Ang Tong died in Pursat in 1757 and Outey became King in 1758, after his grandfather Ang Tong's death.

Outey chose to rule under the protection of the Vietnamese, refused to help the Siamese king Taksin and provoked the Siamese king by calling him "half-Chinese", resulting in Siam sending an army in 1769, during which second invasion he fled to Vietnam in 1771, but returned later, and was reestablished as puppet king in Oudong by a Vietnamese army. A year later he had to flee to Vietnam again.

He returned once again in 1772, and reigned again, under the supervision of a Vietnamese official. Because King Outey II reduced his support of Siamese king Taksin, and after provocations Taksin invaded Cambodia, burned down Phnom Penh, and after Outey abdicated, his cousin Ang Non II was elected king in 1775.
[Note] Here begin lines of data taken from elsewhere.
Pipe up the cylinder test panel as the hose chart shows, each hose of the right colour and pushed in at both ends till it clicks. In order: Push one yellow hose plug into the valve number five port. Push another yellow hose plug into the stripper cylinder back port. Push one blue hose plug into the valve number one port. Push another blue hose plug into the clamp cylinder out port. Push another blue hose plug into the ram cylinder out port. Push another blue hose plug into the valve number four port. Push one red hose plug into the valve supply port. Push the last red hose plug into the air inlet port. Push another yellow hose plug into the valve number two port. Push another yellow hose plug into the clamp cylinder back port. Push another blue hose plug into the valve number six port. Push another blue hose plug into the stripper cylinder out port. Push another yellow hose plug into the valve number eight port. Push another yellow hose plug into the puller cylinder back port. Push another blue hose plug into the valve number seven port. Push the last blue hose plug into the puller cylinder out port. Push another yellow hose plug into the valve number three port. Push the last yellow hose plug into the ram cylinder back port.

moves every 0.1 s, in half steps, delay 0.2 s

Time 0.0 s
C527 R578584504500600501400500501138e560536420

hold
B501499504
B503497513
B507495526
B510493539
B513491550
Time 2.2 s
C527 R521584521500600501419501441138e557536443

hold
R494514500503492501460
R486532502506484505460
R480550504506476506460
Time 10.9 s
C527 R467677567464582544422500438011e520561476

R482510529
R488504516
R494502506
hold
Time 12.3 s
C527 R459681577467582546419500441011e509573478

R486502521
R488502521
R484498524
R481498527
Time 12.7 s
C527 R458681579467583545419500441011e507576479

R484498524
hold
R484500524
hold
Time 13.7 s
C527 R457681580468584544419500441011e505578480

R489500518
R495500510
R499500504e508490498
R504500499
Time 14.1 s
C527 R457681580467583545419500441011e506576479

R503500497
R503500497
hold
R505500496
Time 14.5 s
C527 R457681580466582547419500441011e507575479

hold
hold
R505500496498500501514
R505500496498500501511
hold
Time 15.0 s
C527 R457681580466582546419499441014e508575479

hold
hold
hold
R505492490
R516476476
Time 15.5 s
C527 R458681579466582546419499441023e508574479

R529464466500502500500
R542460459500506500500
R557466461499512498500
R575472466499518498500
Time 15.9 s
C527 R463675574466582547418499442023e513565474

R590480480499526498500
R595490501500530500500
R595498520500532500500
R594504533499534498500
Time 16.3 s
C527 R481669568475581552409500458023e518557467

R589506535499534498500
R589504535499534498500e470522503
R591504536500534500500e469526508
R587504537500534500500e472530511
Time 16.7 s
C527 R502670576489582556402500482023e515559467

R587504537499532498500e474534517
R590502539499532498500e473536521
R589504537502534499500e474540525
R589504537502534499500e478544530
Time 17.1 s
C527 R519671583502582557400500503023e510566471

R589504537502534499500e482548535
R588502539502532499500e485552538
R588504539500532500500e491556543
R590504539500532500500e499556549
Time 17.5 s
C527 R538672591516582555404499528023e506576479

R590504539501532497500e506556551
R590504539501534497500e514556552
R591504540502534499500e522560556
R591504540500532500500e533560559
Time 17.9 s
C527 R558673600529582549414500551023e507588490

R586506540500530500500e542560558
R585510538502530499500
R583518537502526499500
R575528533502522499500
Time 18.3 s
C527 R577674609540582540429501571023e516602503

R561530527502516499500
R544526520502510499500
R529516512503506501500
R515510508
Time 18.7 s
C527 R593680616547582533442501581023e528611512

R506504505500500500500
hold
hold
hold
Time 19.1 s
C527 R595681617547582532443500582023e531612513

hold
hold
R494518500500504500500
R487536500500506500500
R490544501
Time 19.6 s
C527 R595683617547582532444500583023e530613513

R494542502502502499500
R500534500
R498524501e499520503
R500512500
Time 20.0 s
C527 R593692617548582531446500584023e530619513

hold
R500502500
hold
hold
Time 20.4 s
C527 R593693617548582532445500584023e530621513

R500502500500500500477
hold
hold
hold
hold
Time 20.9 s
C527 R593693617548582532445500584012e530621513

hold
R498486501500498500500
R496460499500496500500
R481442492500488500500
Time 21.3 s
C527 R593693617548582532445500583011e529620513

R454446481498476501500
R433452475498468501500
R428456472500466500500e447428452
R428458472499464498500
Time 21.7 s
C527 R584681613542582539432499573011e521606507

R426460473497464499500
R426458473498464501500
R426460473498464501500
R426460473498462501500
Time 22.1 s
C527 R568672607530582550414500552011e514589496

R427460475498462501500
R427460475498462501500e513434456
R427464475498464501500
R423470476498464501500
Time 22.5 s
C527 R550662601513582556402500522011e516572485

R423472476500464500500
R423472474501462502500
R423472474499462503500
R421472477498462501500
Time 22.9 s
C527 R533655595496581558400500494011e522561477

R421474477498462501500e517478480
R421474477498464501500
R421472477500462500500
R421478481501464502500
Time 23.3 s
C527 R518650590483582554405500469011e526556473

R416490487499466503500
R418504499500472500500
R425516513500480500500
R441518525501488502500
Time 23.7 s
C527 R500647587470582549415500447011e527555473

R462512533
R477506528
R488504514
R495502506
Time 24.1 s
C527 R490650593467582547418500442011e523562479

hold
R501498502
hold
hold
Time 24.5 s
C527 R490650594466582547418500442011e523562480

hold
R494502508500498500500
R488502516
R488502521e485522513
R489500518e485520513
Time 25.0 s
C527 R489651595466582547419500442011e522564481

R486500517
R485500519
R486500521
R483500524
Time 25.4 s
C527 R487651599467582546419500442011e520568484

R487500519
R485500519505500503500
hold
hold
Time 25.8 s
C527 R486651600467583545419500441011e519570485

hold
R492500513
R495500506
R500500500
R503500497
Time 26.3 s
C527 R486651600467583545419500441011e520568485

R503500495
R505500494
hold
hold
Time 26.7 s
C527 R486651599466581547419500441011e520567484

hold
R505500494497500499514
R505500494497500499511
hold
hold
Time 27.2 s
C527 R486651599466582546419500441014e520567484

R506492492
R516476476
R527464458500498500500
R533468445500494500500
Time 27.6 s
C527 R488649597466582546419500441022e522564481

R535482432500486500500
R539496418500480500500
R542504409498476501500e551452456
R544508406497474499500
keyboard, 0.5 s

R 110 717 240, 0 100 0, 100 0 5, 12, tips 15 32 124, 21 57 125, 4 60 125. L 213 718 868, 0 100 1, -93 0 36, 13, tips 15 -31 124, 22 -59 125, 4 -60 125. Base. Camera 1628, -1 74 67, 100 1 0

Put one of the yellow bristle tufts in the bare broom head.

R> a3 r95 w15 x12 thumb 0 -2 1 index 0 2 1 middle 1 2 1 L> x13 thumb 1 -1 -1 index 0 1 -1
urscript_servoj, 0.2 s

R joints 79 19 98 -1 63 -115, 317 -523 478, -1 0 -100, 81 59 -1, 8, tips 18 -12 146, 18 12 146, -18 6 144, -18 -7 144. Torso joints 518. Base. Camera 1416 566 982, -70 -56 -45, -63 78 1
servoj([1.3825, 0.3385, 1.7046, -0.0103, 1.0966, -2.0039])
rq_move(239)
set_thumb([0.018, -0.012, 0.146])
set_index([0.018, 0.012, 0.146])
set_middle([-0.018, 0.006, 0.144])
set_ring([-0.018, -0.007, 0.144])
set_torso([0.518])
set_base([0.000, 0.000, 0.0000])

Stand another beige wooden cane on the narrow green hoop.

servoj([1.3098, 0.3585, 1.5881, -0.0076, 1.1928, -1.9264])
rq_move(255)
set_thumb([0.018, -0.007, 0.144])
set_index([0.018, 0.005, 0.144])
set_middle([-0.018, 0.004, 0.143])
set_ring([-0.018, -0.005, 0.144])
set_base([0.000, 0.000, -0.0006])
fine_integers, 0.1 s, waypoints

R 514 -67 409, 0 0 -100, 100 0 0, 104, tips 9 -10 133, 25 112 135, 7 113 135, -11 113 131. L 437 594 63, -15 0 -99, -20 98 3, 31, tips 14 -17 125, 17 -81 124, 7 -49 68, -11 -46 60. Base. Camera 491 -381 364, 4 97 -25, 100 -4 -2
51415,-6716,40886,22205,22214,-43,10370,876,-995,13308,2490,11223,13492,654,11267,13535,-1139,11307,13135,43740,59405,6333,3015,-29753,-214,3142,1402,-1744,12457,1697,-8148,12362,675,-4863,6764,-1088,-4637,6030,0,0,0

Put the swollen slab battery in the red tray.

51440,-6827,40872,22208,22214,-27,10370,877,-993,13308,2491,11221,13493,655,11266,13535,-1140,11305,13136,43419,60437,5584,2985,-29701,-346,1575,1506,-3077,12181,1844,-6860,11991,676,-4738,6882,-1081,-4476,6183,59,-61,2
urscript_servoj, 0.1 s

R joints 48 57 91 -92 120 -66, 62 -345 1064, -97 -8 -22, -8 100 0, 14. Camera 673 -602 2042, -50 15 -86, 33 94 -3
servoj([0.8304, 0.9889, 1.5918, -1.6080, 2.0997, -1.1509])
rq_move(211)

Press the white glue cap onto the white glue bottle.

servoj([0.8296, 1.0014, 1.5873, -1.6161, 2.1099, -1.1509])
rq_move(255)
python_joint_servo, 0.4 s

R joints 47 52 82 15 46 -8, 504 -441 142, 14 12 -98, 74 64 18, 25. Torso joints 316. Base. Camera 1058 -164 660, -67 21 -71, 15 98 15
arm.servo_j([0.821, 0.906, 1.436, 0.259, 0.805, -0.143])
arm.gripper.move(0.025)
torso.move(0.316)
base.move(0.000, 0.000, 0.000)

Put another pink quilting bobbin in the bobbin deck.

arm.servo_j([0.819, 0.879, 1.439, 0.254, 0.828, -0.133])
Outey received the title Maha Upayuvaraja (ឧភយោរាជ) after his abdication. The title means "Great Joint King", and was usually borne by kings who had abdicated but retained executive powers. In return, Outey's elder brother Ang Tham was crowned as Maha Uparaja the title of heir apparent. In Vietnamese records, Ang Non, Outey and Ang Tham were called the First King, the Second King and the Third King, respectively. However, this arrangement proved to be unsatisfactory. Both Outey and Ang Tham were assassinated in 1777, probably by Ang Non II.

== Siamese invasion of Cambodia (1769-1771) ==

After Siamese King Taksin defeats burmese army in 1767, During Cambodian King Outey II Reign, there were two wars with Siam, The first war was in 1769, when Siam launched a land attack on Banteay Pech but failed to succeed due to news of King Taksin's death, forcing them to withdraw. The second war occurred in 1771. Thai sources state that Siam captured Banteay Pech, and Cambodian King Outey II fled to Vietnam, subsequently crowning King Ang Non II of Cambodia as the new King. However, Cambodian sources say that Siam failed to capture Banteay Pech and allowed King Ang Non II to reside in Kampot Province. In 1775, when Annam's support for Cambodian King Outey II weakened, Cambodian King Outey II abdicated to King Ang Non II, who served as Crown Prince until his death in 1777.